Although Galway and Limerick registered a combined 36 wides in the All-Ireland final, one of the standout features of the four teams which reached the semi-finals – Limerick, Galway, Cork and Clare – was their focus on supplying their inside forward line with quality ball.
That was one of the reasons for so many spectacular scores, and such high scoring numbers; of the 214 shots taken in those two games on that late July weekend, only 16 (which includes frees) were launched from beyond the 65-metre line.
The most impressive aspect of Limerick’s superb performance against Cork was their composure, and adherence to their gameplan, when they trailed by six points with eight minutes of normal time remaining.
They had a grip on possession in that period but the easy option would have been to start taking Hail-Mary shots for points, or bomb balls into the square in the hope of bagging a goal.
Limerick didn’t. Of their last seven scores in normal time, four were sourced from inside, or just marginally outside, the 20-metre line. Peter Casey was fouled in the central channel beyond the 45-metre line while Aaron Gillane and Shane Dowling’s points from play were from just outside the D.

Cork will have closely studied how they allowed that to happen but it was still a supreme example of good forward coaching, patience and composure under extreme pressure. The harshest critics would say that the game was too open but it was still an exhibition of brilliant point-taking from Limerick and Cork.

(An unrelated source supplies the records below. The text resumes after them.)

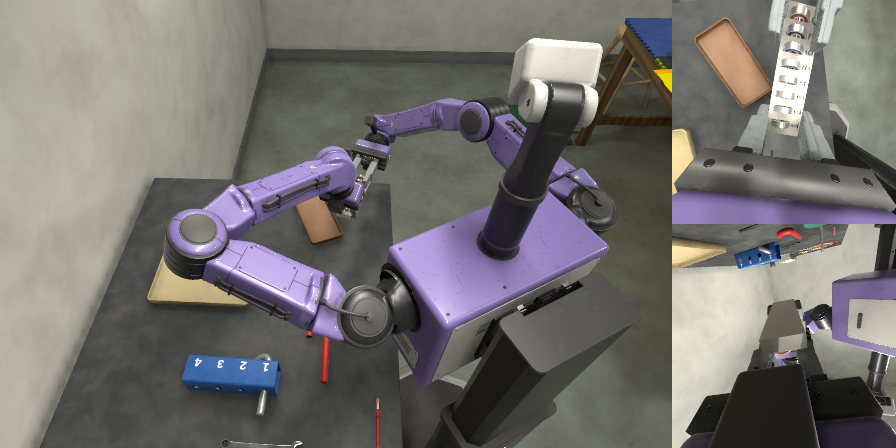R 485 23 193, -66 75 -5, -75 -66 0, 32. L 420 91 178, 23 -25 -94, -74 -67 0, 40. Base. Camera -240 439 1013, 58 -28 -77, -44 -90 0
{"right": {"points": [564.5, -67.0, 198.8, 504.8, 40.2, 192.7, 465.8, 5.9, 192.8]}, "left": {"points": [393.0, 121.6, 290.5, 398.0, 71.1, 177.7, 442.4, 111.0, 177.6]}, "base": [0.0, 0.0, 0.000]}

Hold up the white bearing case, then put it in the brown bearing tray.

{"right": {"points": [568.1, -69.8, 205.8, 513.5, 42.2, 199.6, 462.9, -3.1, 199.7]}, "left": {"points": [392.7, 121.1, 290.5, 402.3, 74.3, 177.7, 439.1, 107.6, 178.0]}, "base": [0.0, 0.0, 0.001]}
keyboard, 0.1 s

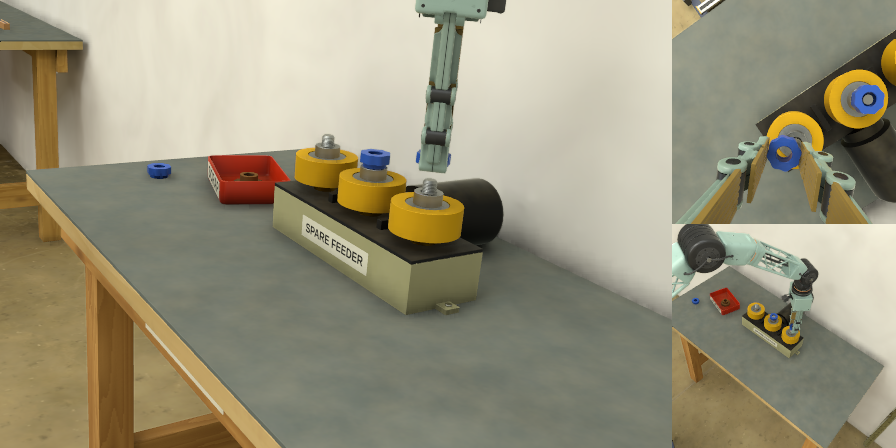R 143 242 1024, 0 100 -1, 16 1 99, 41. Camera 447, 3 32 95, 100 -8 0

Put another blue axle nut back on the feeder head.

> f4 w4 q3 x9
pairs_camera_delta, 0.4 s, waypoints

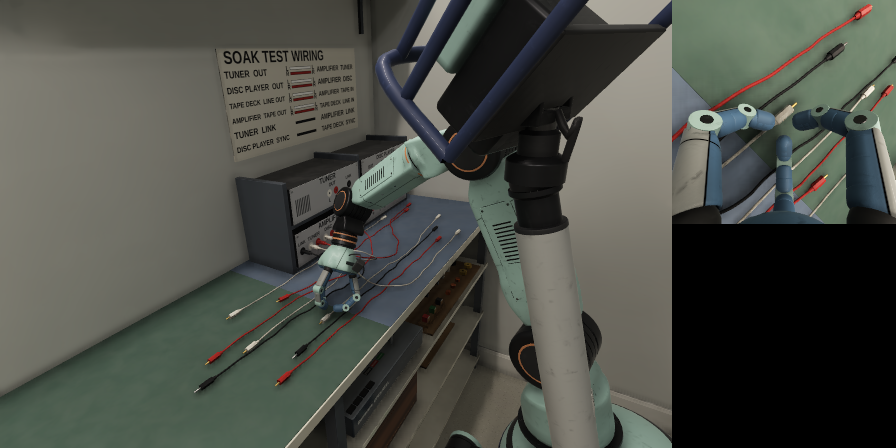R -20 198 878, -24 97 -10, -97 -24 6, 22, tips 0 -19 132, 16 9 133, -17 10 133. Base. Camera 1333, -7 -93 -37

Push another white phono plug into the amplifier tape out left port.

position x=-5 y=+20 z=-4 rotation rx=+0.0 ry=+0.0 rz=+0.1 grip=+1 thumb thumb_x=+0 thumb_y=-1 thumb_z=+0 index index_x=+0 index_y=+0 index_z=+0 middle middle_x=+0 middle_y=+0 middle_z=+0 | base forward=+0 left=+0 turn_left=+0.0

Galway proved that teams don’t always need goals to win games; they won an All-Ireland without scoring a goal in four of five games in 2017. Limerick scored three goals in the All-Ireland final but they reached the decider despite failing to score a goal in three games along the way.
The ratio of goals per game in the championship was 2.91, which was almost identical to last year’s numbers when the average was 2.86 goals per game.
On the otherhand, have the figures changed that much either?
The average in 2007 was 3.1. In 1997, that figure was 3.4. Yet while goalscoring has more or less remained the same, point-scoring has kept steadily increasing.
And in the 2018 championship, it went through the roof.